Re: [gem5-dev] pd-gem5: simulating a parallel/distributed system on multiple physical hosts

Mohammad Alian Wed, 15 Jul 2015 22:56:56 -0700

Here I’m trying to summarize this long discussion ( I just summarize the
points that are discussed in this email thread).


1- Synchronization: using one socket for both communication and
synchronization is superior design (multi-gem5). Both pd-gem5 and
multi-gem5 use barrier synchronization.

2- Communication: communicating through socket is sufficient and we don’t
need to expand this with other programing models.
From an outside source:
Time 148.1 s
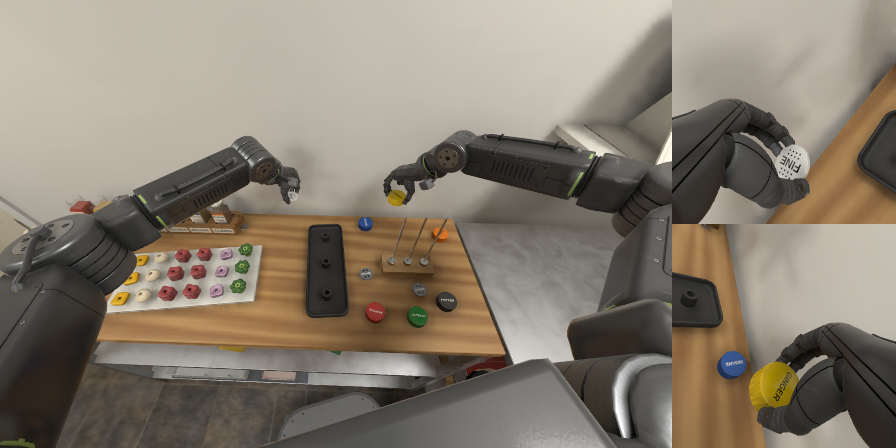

3- Checkpointing: We should go for synchronized checkpointing

Here are some major differences between pd-gem5 and multi-gem5 and their
current status:

Accuracy:

multi-gem5: It sends header packets before each data packet that contains
info for precise packet delivery. Ensuring in-order packet delivery is
still under test.

pd-gem5: Each packet has a time-stamp to ensure precise packet delivery.
Accurate communication is well tested.

Network topologies:

multi-gem5: It can model a star topology.

pd-gem5: It can model arbitrary network topologies.

Integration (gem5 direction for parallelization):

multi-gem5: “multi-gem5 does not support fine grain simulation of
hierarchical switches (or any other network topologies except a single
crossbar) or multiple synchronization domains currently”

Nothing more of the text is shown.